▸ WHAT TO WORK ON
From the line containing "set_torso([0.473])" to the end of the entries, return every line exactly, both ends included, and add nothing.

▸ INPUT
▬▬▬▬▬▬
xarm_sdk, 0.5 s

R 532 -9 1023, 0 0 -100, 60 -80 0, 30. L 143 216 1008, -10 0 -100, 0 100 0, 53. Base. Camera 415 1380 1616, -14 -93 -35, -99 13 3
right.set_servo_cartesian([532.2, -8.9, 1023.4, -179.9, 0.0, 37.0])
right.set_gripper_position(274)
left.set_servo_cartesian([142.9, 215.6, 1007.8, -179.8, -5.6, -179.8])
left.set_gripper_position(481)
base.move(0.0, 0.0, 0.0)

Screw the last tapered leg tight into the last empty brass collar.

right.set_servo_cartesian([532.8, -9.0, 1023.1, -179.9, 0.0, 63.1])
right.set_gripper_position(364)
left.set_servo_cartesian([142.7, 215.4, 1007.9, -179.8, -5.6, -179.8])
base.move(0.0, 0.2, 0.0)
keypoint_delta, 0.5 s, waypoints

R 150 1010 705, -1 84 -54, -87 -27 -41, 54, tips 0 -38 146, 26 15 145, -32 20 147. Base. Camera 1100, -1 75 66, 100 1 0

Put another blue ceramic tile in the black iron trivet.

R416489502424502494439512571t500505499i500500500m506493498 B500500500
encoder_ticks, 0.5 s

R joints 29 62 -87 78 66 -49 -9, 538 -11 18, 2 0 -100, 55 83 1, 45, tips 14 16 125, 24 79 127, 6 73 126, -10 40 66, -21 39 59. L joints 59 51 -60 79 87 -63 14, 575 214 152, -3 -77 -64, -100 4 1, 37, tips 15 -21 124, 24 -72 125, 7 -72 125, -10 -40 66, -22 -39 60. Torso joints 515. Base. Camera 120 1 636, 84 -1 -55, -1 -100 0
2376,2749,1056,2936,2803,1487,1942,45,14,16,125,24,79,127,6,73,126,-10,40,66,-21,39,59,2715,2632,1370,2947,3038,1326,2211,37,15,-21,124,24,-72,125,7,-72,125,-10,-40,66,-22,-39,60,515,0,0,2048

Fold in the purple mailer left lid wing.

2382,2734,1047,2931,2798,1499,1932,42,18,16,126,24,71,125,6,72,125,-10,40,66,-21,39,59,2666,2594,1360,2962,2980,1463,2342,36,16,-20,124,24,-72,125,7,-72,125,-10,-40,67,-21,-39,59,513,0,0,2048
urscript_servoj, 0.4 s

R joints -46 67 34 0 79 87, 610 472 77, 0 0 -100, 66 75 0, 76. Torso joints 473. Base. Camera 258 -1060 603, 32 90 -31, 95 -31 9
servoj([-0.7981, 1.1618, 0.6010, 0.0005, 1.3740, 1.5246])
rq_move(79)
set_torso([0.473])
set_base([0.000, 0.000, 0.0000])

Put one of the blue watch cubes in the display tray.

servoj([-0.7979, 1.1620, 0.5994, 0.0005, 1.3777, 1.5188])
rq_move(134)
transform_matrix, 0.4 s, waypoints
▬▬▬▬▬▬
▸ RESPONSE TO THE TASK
set_torso([0.473])
set_base([0.000, 0.000, 0.0000])

Put one of the blue watch cubes in the display tray.

servoj([-0.7979, 1.1620, 0.5994, 0.0005, 1.3777, 1.5188])
rq_move(134)
transform_matrix, 0.4 s, waypoints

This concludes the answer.